The AI support bot that returns wrong answers is almost never a model problem. You will read long threads about temperature settings, chunk sizes, and which embedding model performs best on a particular benchmark. None of that is the reason your bot confidently tells customers the return window is sixty days when it has been thirty for the last eighteen months. The reason is that your knowledge base has three return policy pages, two of them are old, and retrieval grabbed the wrong one because nothing in the data told it which page was canonical.

This article is about the unglamorous work that separates a useful AI support bot from a liability. It is a four-step cleanup of the source docs the bot reads from, and it has nothing to do with prompt engineering. Most of the guides you find online skip this entirely and jump straight to vector databases and chunking strategies, which is like choosing a kitchen layout before you have bought the ingredients. The ingredients are the docs. If the docs are wrong, the kitchen does not matter.

Why your model is not the problem

When a non-technical founder sets up a support bot using any of the current wrappers on top of retrieval-augmented generation, the mental model they are sold is that the bot reads their help center like a smart human would. It does not. The bot performs a similarity search against chunks of your text, picks the top few, and asks the language model to answer using only what those chunks contain. If the chunks are contradictory, outdated, or phrased in a way that does not match how customers ask questions, the model produces confident nonsense. The nonsense is not a hallucination in the technical sense.
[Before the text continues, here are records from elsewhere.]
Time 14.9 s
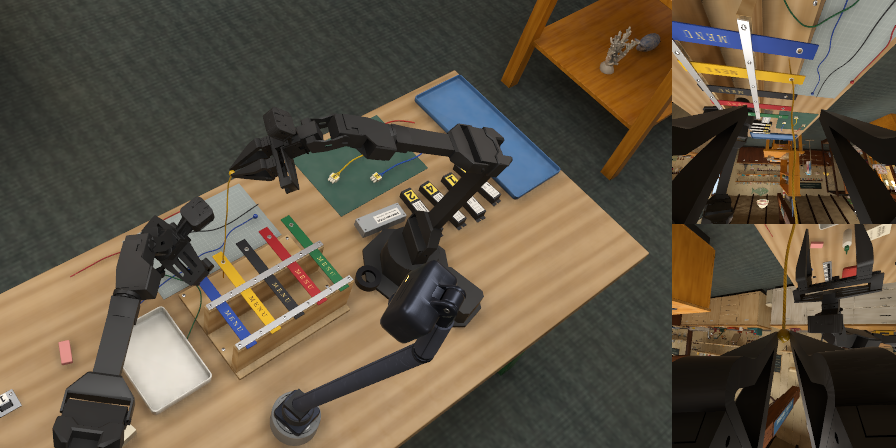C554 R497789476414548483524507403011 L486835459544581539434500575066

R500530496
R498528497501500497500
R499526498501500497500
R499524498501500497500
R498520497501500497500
It is a faithful reading of bad source material.

This is why the SERP advice about "just use a better model" almost never fixes the specific failure mode most founders see. Upgrading from a smaller model to a larger one improves reasoning on ambiguous prompts, but it cannot invent a correct answer from two wrong source documents. The improvement you actually need is upstream of the model. It lives in your help center, your shared Notion folder, your old Intercom macros, and the PDF policy document that someone on the ops team updated in March but never replaced in the public docs.

Step one: merge the duplicates so retrieval stops guessing

The first and most common failure mode is that you have more than one document covering the same topic. Most support knowledge bases grew organically. Someone wrote a return policy page when the store launched. A year later, a new hire on customer service wrote a clearer version and put it in the help center. Someone else wrote a third version as a blog post explaining the policy change. All three are still live. All three are retrievable. All three say slightly different things.

When a customer asks "how long do I have to return something," the retrieval layer scores all three pages as highly relevant. It does not know which is current. It may return the oldest one because the phrasing happens to match the customer question more closely, or it may return a blended set of chunks where the policy wording conflicts within the same context window. The model is then asked to answer from contradictory source material, and whatever it produces will be wrong half the time.

The rule is that every distinct support topic should have exactly one canonical document. Not a primary and a secondary. One. When you find duplicates, pick the most accurate version, copy anything useful from the others into it, and delete or redirect the rest. If you cannot delete them because they live in a public blog archive, move them to a folder the bot is not indexing. This is boring work and it is the single highest-leverage thing you can do to improve answer quality. Merge duplicates first and most bot quality complaints disappear before you have touched any settings.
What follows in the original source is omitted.